Of course, it's obvious today that a test for behavior on inconsistent requests should have been done in OpenSSL. As well as a test for each failure cause should have been done by Apple. And next week, when an off-by-one bug bites us on an integer overflow in libfoobar, people will say testing for that condition should have been trivial.
So, yes, some conditions can be found with fuzzers. Of course, fuzzers work in an erratic way, and not all bugs can be triggered by them. But maybe fuzzing our code (more importantly, our security-sensitive code) will yield better results than preparing tests for those components in the system we are aware of.
Then again, properly fuzzing takes quite a bit of time. It is way less fun to watch a fuzzer than to see tests making green check marks...
Yeah, the "culture" is "hurry up and get it done so you can get on to the next thing because if something takes more than an hour to do it's not worth doing" and it exists in every single software development organization on planet Earth. Until these things actually start costing real money to people with real power, this will continue.
Proud neuron in the Slashdot hivemind since 2002.
At least Apple's bug could've been caught with basic unit-testing. This is the snippet of code from Apple's bug:
static OSStatus ...
SSLVerifySignedServerKeyExchange(SSLContext *ctx, bool isRsa, SSLBuffer signedParams,
uint8_t *signature, UInt16 signatureLen)
{
OSStatus err;
if ((err = SSLHashSHA1.update(&hashCtx, &serverRandom)) != 0) ...
goto fail;
if ((err = SSLHashSHA1.update(&hashCtx, &signedParams)) != 0)
goto fail;
goto fail;
if ((err = SSLHashSHA1.final(&hashCtx, &hashOut)) != 0)
goto fail;
fail:
SSLFreeBuffer(&signedHashes);
SSLFreeBuffer(&hashCtx);
return err;
}
Just implement a unit test with the following logic:
1. When SSLHashSHA1.update() is called, DO NOT return an error.
2. Expect 2 calls to SSLHashSHA1.update() and check the input parameter on each call.
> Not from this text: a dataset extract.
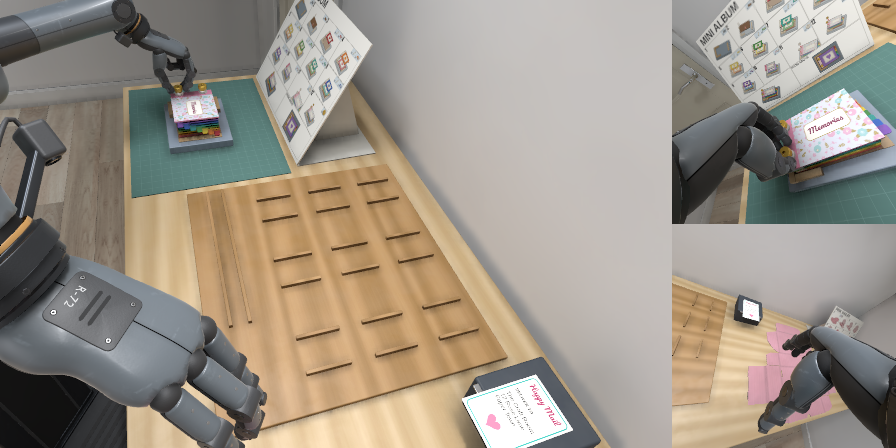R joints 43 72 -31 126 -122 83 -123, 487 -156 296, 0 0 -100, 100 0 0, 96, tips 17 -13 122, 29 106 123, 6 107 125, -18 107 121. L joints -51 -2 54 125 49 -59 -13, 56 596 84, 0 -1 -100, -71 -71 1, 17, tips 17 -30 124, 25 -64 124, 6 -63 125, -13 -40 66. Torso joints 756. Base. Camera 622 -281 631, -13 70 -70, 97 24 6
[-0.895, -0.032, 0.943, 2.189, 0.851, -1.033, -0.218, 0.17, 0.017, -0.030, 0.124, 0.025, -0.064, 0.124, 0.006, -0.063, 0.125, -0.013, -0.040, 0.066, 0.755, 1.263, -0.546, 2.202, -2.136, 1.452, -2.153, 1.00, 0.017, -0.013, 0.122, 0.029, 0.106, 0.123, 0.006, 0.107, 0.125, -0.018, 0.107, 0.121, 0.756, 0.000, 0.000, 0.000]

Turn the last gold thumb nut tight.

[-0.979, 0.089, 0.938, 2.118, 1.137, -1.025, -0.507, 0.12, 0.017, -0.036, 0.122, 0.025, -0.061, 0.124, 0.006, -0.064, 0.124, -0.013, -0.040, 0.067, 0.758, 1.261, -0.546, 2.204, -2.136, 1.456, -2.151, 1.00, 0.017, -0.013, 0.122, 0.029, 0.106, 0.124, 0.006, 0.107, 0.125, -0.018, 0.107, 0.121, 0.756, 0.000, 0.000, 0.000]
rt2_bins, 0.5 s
3. Expect 1 call to SSLHashSHA1.final() and check the input parameters are what you'd expect.
That simple unit test would've caught this issue without any need of duplicating code.
diegoT
I mean, if unbraced if statements are so deadly, then why are they not outlawed unless specifically allowed by compiler directive. On your head be it.
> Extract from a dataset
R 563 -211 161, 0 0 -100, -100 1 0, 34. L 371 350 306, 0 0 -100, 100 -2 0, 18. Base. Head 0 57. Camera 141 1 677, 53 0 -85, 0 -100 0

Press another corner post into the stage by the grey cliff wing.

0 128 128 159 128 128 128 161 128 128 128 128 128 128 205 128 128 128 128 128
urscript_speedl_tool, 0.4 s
Ok, writing "goto fail;" twice in a row is a bug. But it's not the real bug. This code was checking whether a connection was safe, and executed a "goto fail;" statement if one of the checks failed. It also executed one "goto fail;" by accident, skipping one of the checks. But one would think that a statement "goto fail;" would make the connecction fail! In that case, sure, there was a bug, but the bug should have led to all connections failing, which would have made it obvious to spot (because the code wouldn't have worked, ever).
So the real problem is a programming style where executing a statement "goto fail;" doesn't actually fail! If a function returns 0 for success / non-zero for failure like this one, it should have been obvious to add an "assert (err != 0)" to the failure case following the fail: label. And that would have _immediately_ caught the problem. There should be _one_ statement in the success case "return 0;" and _one_ statement in the failure case "assert (err != 0); return err;".
It takes a genius to write code that can be understood by an idiot.
With buffer overflows, over and over it's said they can be tested for, that there's no just reason for buffer overflows in this day and age.
The fact is it takes more money, more time, and can easily be patched if one pops up.